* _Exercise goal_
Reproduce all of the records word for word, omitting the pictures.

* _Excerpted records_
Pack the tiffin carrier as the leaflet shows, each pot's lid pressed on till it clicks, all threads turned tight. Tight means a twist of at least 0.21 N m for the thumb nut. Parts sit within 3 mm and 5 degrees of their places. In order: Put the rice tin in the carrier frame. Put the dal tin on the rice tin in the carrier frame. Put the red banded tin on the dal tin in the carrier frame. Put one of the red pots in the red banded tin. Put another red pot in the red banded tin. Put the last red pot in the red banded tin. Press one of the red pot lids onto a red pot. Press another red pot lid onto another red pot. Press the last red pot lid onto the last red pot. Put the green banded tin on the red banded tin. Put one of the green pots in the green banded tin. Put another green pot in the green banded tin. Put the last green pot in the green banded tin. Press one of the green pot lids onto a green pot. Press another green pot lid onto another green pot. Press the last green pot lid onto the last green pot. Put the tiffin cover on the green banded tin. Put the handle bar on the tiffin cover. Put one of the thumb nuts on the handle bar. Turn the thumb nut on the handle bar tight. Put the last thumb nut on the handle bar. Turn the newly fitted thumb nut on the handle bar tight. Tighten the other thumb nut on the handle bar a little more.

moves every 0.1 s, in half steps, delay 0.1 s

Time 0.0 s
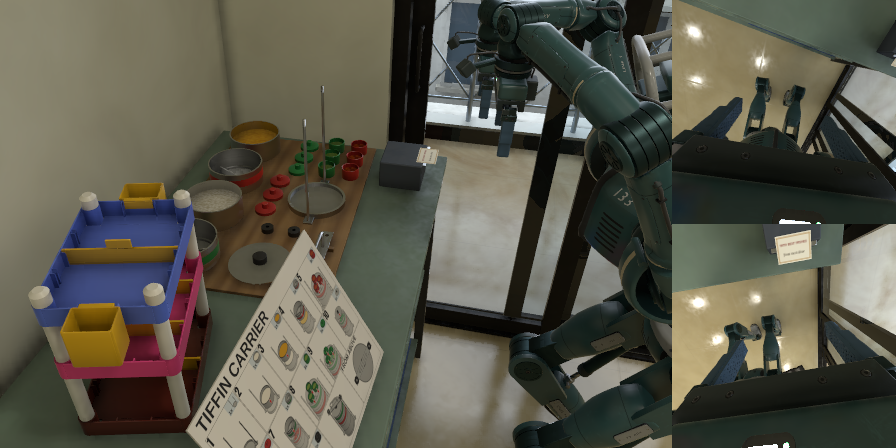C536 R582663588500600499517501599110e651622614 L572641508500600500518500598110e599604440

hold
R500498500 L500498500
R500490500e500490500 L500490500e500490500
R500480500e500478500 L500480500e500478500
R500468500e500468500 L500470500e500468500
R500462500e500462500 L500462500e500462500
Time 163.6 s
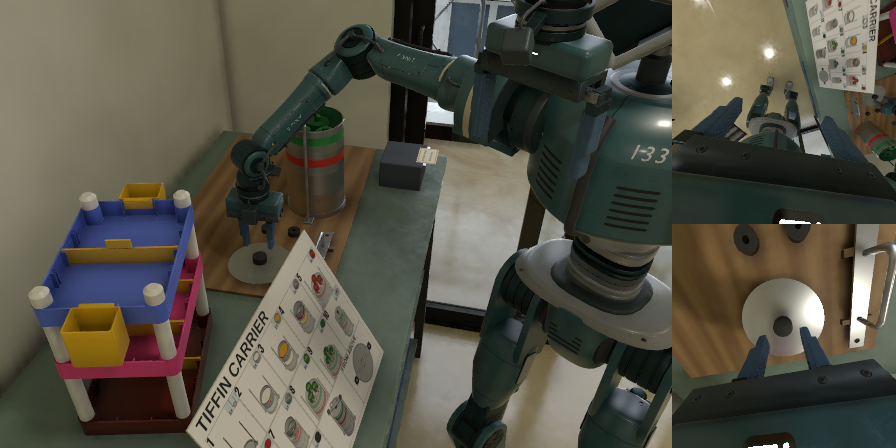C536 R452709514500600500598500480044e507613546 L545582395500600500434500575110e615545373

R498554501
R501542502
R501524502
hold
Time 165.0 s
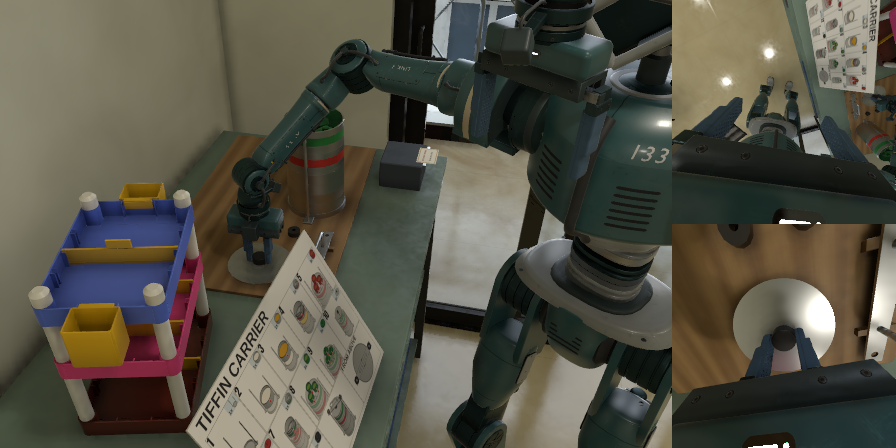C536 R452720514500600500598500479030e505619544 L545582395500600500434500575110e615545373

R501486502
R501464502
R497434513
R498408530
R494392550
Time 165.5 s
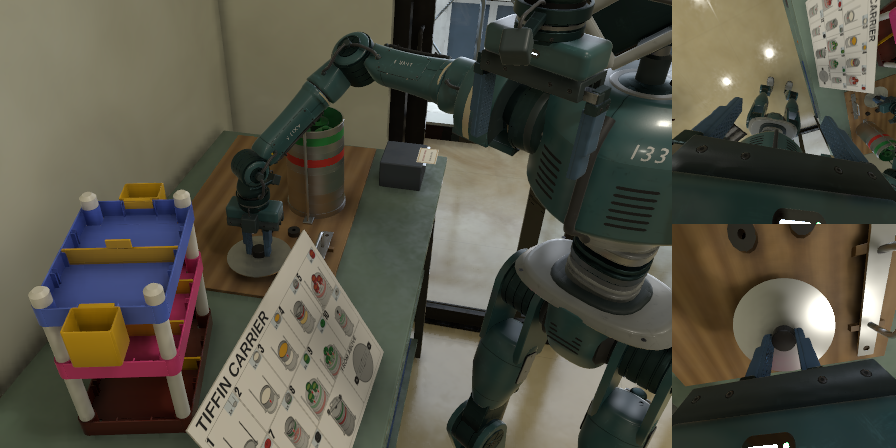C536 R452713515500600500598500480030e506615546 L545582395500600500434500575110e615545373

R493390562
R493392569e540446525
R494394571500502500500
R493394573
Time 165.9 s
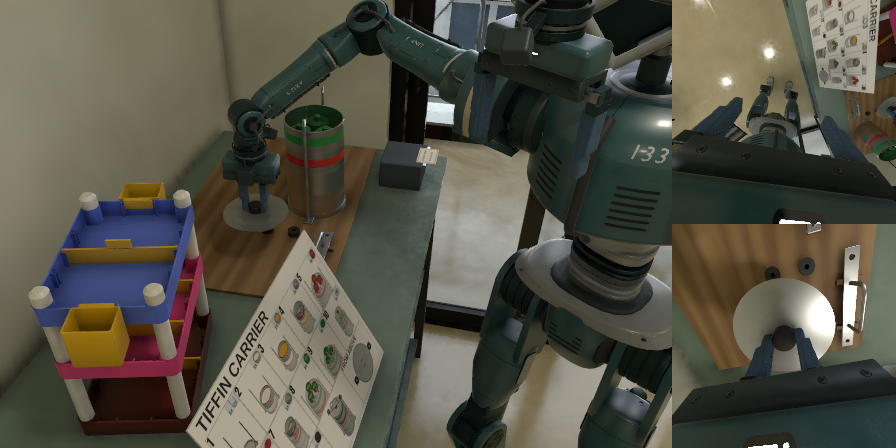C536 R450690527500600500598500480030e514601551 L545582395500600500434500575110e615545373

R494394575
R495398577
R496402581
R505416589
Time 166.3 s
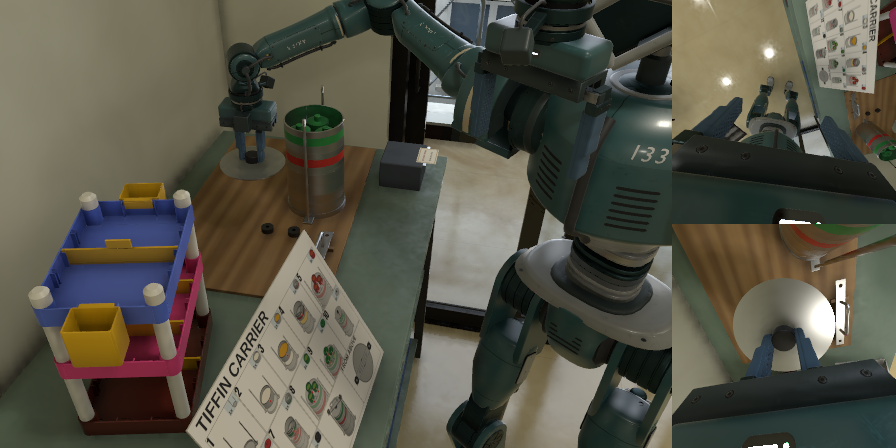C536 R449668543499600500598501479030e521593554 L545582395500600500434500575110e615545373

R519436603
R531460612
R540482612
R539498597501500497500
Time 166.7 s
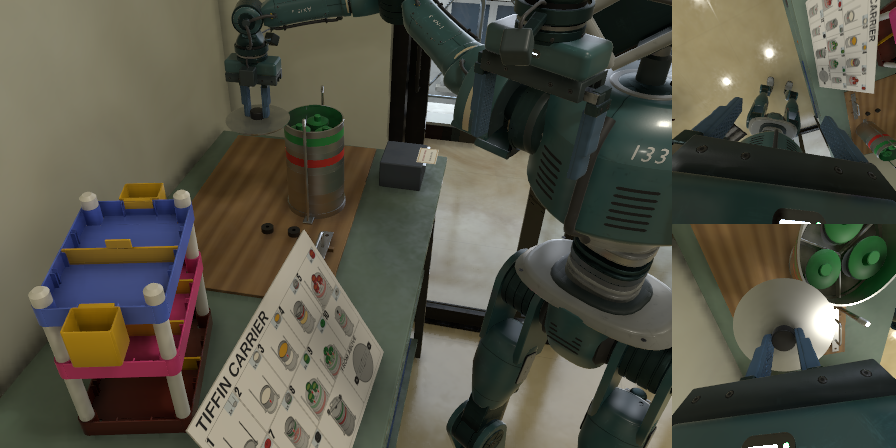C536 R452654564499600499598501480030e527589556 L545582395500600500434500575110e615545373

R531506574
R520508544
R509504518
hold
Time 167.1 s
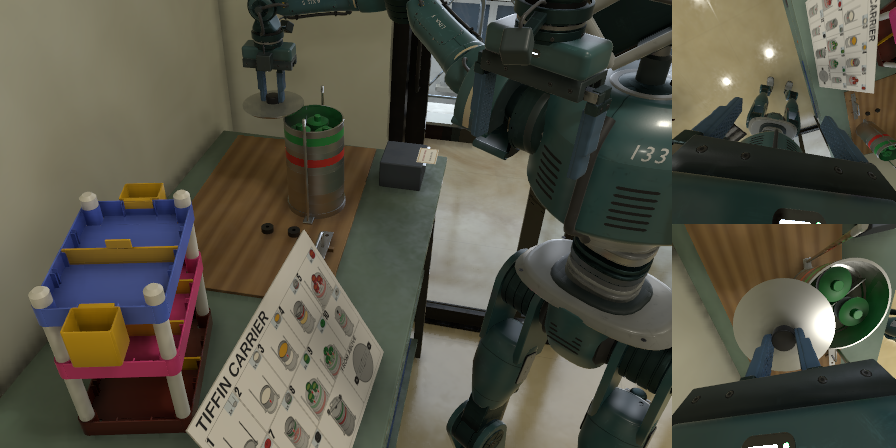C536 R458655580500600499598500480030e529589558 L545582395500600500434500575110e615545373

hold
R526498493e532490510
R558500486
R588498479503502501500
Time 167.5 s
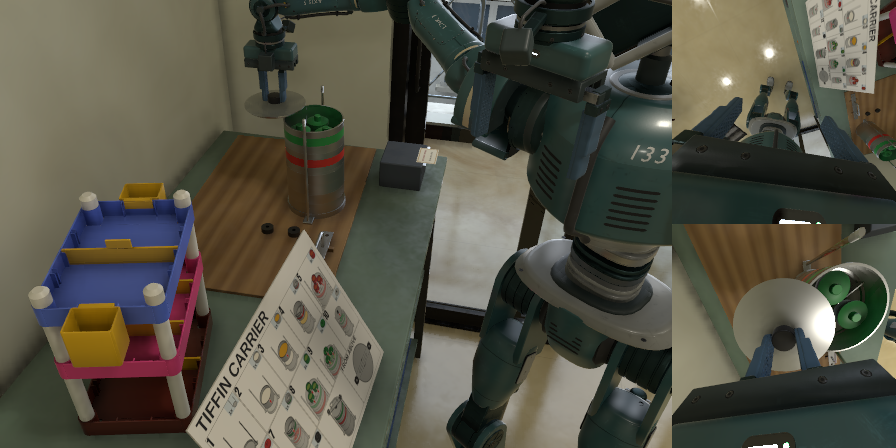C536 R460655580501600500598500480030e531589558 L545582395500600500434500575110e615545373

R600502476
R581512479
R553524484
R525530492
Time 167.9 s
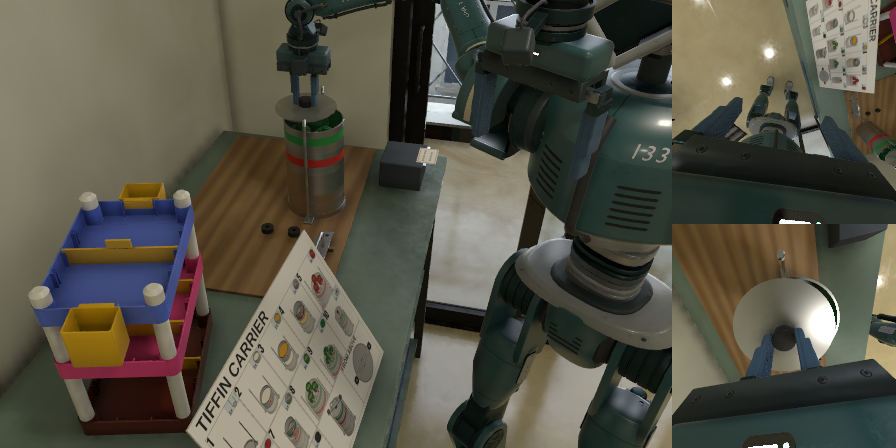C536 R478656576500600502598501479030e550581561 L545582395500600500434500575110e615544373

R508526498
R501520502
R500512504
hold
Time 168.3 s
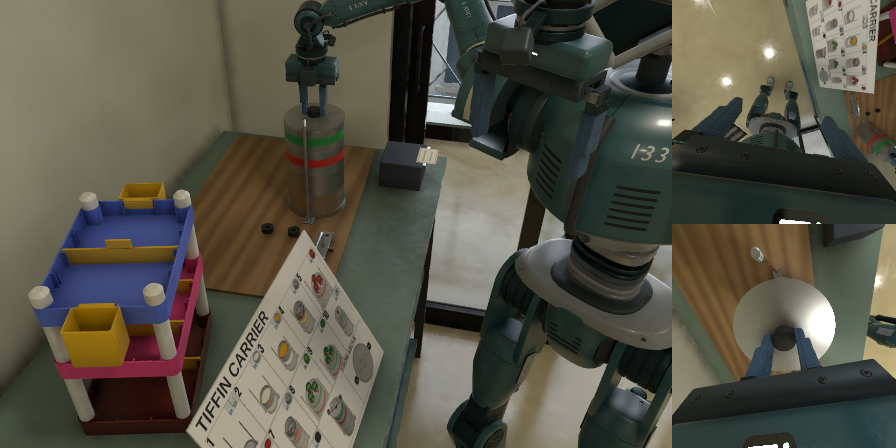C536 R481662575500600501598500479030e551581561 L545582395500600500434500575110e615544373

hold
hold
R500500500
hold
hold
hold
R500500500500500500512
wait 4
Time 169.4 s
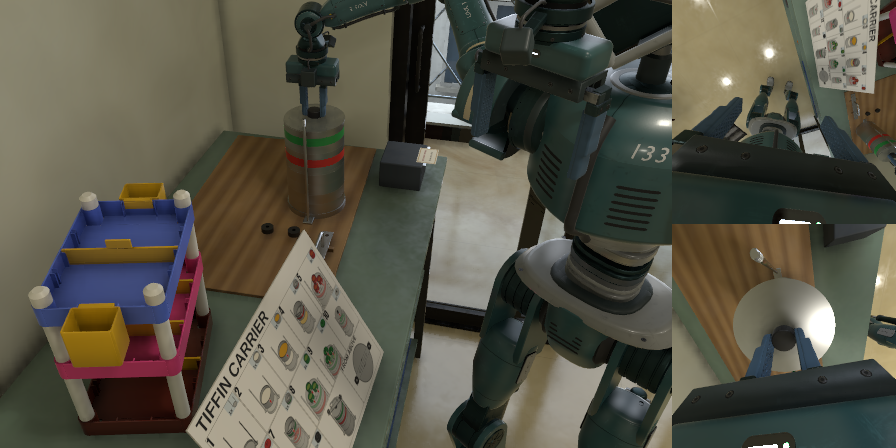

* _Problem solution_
Pack the tiffin carrier as the leaflet shows, each pot's lid pressed on till it clicks, all threads turned tight. Tight means a twist of at least 0.21 N m for the thumb nut. Parts sit within 3 mm and 5 degrees of their places. In order: Put the rice tin in the carrier frame. Put the dal tin on the rice tin in the carrier frame. Put the red banded tin on the dal tin in the carrier frame. Put one of the red pots in the red banded tin. Put another red pot in the red banded tin. Put the last red pot in the red banded tin. Press one of the red pot lids onto a red pot. Press another red pot lid onto another red pot. Press the last red pot lid onto the last red pot. Put the green banded tin on the red banded tin. Put one of the green pots in the green banded tin. Put another green pot in the green banded tin. Put the last green pot in the green banded tin. Press one of the green pot lids onto a green pot. Press another green pot lid onto another green pot. Press the last green pot lid onto the last green pot. Put the tiffin cover on the green banded tin. Put the handle bar on the tiffin cover. Put one of the thumb nuts on the handle bar. Turn the thumb nut on the handle bar tight. Put the last thumb nut on the handle bar. Turn the newly fitted thumb nut on the handle bar tight. Tighten the other thumb nut on the handle bar a little more.

moves every 0.1 s, in half steps, delay 0.1 s

Time 0.0 s
C536 R582663588500600499517501599110e651622614 L572641508500600500518500598110e599604440

hold
R500498500 L500498500
R500490500e500490500 L500490500e500490500
R500480500e500478500 L500480500e500478500
R500468500e500468500 L500470500e500468500
R500462500e500462500 L500462500e500462500
Time 163.6 s
C536 R452709514500600500598500480044e507613546 L545582395500600500434500575110e615545373

R498554501
R501542502
R501524502
hold
Time 165.0 s
C536 R452720514500600500598500479030e505619544 L545582395500600500434500575110e615545373

R501486502
R501464502
R497434513
R498408530
R494392550
Time 165.5 s
C536 R452713515500600500598500480030e506615546 L545582395500600500434500575110e615545373

R493390562
R493392569e540446525
R494394571500502500500
R493394573
Time 165.9 s
C536 R450690527500600500598500480030e514601551 L545582395500600500434500575110e615545373

R494394575
R495398577
R496402581
R505416589
Time 166.3 s
C536 R449668543499600500598501479030e521593554 L545582395500600500434500575110e615545373

R519436603
R531460612
R540482612
R539498597501500497500
Time 166.7 s
C536 R452654564499600499598501480030e527589556 L545582395500600500434500575110e615545373

R531506574
R520508544
R509504518
hold
Time 167.1 s
C536 R458655580500600499598500480030e529589558 L545582395500600500434500575110e615545373

hold
R526498493e532490510
R558500486
R588498479503502501500
Time 167.5 s
C536 R460655580501600500598500480030e531589558 L545582395500600500434500575110e615545373

R600502476
R581512479
R553524484
R525530492
Time 167.9 s
C536 R478656576500600502598501479030e550581561 L545582395500600500434500575110e615544373

R508526498
R501520502
R500512504
hold
Time 168.3 s
C536 R481662575500600501598500479030e551581561 L545582395500600500434500575110e615544373

hold
hold
R500500500
hold
hold
hold
R500500500500500500512
wait 4
Time 169.4 s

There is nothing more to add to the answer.